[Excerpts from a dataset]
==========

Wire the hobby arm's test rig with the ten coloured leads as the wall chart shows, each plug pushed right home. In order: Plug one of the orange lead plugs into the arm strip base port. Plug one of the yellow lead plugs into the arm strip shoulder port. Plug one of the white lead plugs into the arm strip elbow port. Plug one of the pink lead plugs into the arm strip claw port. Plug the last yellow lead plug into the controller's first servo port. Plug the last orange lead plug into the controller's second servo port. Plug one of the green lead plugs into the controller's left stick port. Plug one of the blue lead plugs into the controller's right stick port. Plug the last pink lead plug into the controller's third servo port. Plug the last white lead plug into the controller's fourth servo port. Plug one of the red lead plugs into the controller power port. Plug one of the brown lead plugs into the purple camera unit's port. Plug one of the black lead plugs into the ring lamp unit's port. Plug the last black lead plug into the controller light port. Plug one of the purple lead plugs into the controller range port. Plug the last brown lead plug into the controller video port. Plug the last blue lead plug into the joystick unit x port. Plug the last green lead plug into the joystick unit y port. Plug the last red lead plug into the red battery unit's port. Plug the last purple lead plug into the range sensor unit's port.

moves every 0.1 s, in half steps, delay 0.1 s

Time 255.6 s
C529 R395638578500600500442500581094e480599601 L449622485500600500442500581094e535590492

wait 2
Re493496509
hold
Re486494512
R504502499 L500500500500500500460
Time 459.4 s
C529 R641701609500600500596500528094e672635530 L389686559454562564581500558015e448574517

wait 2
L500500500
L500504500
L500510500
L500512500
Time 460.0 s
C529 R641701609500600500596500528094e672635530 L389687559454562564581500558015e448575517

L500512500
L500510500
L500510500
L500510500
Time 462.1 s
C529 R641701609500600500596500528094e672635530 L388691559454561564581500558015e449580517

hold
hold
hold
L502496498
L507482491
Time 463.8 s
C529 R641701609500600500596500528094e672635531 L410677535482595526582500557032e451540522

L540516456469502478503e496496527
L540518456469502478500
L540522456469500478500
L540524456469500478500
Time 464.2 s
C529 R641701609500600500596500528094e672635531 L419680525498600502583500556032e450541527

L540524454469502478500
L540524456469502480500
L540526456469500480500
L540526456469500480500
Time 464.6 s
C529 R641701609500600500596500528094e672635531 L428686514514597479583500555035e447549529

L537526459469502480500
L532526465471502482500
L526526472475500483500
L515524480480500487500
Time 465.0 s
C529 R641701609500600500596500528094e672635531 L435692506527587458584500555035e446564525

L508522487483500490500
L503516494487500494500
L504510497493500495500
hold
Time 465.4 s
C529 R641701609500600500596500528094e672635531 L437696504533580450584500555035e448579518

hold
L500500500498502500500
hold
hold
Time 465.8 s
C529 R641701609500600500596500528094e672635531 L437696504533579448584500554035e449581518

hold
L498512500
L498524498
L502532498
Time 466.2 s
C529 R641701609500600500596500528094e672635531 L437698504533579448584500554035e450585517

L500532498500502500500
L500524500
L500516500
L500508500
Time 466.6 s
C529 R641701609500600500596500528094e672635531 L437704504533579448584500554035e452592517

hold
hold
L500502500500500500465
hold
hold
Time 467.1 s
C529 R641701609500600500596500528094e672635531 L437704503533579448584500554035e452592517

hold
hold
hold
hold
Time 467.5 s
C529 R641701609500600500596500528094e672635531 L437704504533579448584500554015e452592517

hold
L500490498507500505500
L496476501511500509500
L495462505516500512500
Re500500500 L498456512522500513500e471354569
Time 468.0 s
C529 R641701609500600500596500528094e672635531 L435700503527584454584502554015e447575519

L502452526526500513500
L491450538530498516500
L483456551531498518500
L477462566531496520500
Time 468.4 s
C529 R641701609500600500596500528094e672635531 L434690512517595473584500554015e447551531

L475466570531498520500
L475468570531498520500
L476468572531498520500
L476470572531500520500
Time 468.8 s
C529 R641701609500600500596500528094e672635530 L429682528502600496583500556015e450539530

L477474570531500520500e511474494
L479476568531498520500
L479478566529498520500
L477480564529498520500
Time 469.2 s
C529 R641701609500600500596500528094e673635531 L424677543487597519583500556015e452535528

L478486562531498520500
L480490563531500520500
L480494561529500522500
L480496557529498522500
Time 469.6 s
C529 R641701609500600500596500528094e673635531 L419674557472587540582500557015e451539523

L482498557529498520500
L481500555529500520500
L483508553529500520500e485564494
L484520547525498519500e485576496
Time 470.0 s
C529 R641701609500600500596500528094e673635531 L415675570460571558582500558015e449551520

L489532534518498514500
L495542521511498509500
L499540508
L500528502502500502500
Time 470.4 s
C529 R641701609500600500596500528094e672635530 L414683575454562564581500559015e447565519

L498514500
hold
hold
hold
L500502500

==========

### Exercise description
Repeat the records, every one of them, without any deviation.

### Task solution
Wire the hobby arm's test rig with the ten coloured leads as the wall chart shows, each plug pushed right home. In order: Plug one of the orange lead plugs into the arm strip base port. Plug one of the yellow lead plugs into the arm strip shoulder port. Plug one of the white lead plugs into the arm strip elbow port. Plug one of the pink lead plugs into the arm strip claw port. Plug the last yellow lead plug into the controller's first servo port. Plug the last orange lead plug into the controller's second servo port. Plug one of the green lead plugs into the controller's left stick port. Plug one of the blue lead plugs into the controller's right stick port. Plug the last pink lead plug into the controller's third servo port. Plug the last white lead plug into the controller's fourth servo port. Plug one of the red lead plugs into the controller power port. Plug one of the brown lead plugs into the purple camera unit's port. Plug one of the black lead plugs into the ring lamp unit's port. Plug the last black lead plug into the controller light port. Plug one of the purple lead plugs into the controller range port. Plug the last brown lead plug into the controller video port. Plug the last blue lead plug into the joystick unit x port. Plug the last green lead plug into the joystick unit y port. Plug the last red lead plug into the red battery unit's port. Plug the last purple lead plug into the range sensor unit's port.

moves every 0.1 s, in half steps, delay 0.1 s

Time 255.6 s
C529 R395638578500600500442500581094e480599601 L449622485500600500442500581094e535590492

wait 2
Re493496509
hold
Re486494512
R504502499 L500500500500500500460
Time 459.4 s
C529 R641701609500600500596500528094e672635530 L389686559454562564581500558015e448574517

wait 2
L500500500
L500504500
L500510500
L500512500
Time 460.0 s
C529 R641701609500600500596500528094e672635530 L389687559454562564581500558015e448575517

L500512500
L500510500
L500510500
L500510500
Time 462.1 s
C529 R641701609500600500596500528094e672635530 L388691559454561564581500558015e449580517

hold
hold
hold
L502496498
L507482491
Time 463.8 s
C529 R641701609500600500596500528094e672635531 L410677535482595526582500557032e451540522

L540516456469502478503e496496527
L540518456469502478500
L540522456469500478500
L540524456469500478500
Time 464.2 s
C529 R641701609500600500596500528094e672635531 L419680525498600502583500556032e450541527

L540524454469502478500
L540524456469502480500
L540526456469500480500
L540526456469500480500
Time 464.6 s
C529 R641701609500600500596500528094e672635531 L428686514514597479583500555035e447549529

L537526459469502480500
L532526465471502482500
L526526472475500483500
L515524480480500487500
Time 465.0 s
C529 R641701609500600500596500528094e672635531 L435692506527587458584500555035e446564525

L508522487483500490500
L503516494487500494500
L504510497493500495500
hold
Time 465.4 s
C529 R641701609500600500596500528094e672635531 L437696504533580450584500555035e448579518

hold
L500500500498502500500
hold
hold
Time 465.8 s
C529 R641701609500600500596500528094e672635531 L437696504533579448584500554035e449581518

hold
L498512500
L498524498
L502532498
Time 466.2 s
C529 R641701609500600500596500528094e672635531 L437698504533579448584500554035e450585517

L500532498500502500500
L500524500
L500516500
L500508500
Time 466.6 s
C529 R641701609500600500596500528094e672635531 L437704504533579448584500554035e452592517

hold
hold
L500502500500500500465
hold
hold
Time 467.1 s
C529 R641701609500600500596500528094e672635531 L437704503533579448584500554035e452592517

hold
hold
hold
hold
Time 467.5 s
C529 R641701609500600500596500528094e672635531 L437704504533579448584500554015e452592517

hold
L500490498507500505500
L496476501511500509500
L495462505516500512500
Re500500500 L498456512522500513500e471354569
Time 468.0 s
C529 R641701609500600500596500528094e672635531 L435700503527584454584502554015e447575519

L502452526526500513500
L491450538530498516500
L483456551531498518500
L477462566531496520500
Time 468.4 s
C529 R641701609500600500596500528094e672635531 L434690512517595473584500554015e447551531

L475466570531498520500
L475468570531498520500
L476468572531498520500
L476470572531500520500
Time 468.8 s
C529 R641701609500600500596500528094e672635530 L429682528502600496583500556015e450539530

L477474570531500520500e511474494
L479476568531498520500
L479478566529498520500
L477480564529498520500
Time 469.2 s
C529 R641701609500600500596500528094e673635531 L424677543487597519583500556015e452535528

L478486562531498520500
L480490563531500520500
L480494561529500522500
L480496557529498522500
Time 469.6 s
C529 R641701609500600500596500528094e673635531 L419674557472587540582500557015e451539523

L482498557529498520500
L481500555529500520500
L483508553529500520500e485564494
L484520547525498519500e485576496
Time 470.0 s
C529 R641701609500600500596500528094e673635531 L415675570460571558582500558015e449551520

L489532534518498514500
L495542521511498509500
L499540508
L500528502502500502500
Time 470.4 s
C529 R641701609500600500596500528094e672635530 L414683575454562564581500559015e447565519

L498514500
hold
hold
hold
L500502500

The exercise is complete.